Right now we are trying to get our very beautiful pages--designed by Jon Hicks, the greatest web designer on the planet for my money--to load in under one second.
If you know about optimization please give us some feedback and thoughts here in the comments. I have a great firefox plugin called FireBug that lets you see load times. Seems like I get 1.5 seconds for our serps, then .7 to 1.2 for second loads of serps (when stuff is semicached).
what load times are people seeing out there?
should we strip the pages down and make them less purdy and more fasty!??!
please let me know!
here is a firebug image showing 1.22 seconds. feedback (click on image look at bottom right)?



1. Obvious question with regards to optimization:
Have you enabled gzip traffic compression on the web-server?

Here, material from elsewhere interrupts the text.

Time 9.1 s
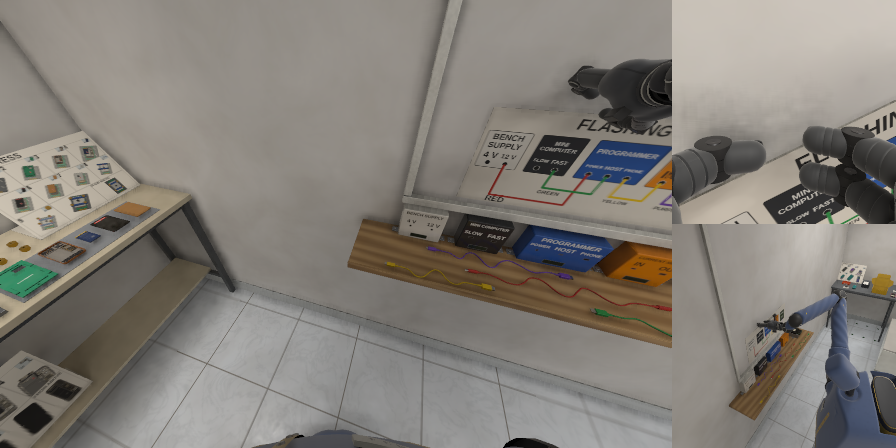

Should get the time of serving content across the wire down a bit.
Otherwise the most common culprits in web app performance tends to be connectivity to the database (connection pools), non-optimum SQL queries, and unessecary iteration in the code through different types of lists/collections of data.
Also, having nicely normalized database tables are good in theory, but sometimes in practice it can create performance issues if you do lots of queries across several tables.
Hard to tell really without seeing code.
I'd suggest trying to put in time-logging in a test environment at different potential points of bottlenecks to pinpoint where you can get the most mileage out of optimization.
Optimizing blindly is mostly a waste of time, as you might be shooting "mosquitos with a shotgun" if you optimize some inconsequential spot in the architecture.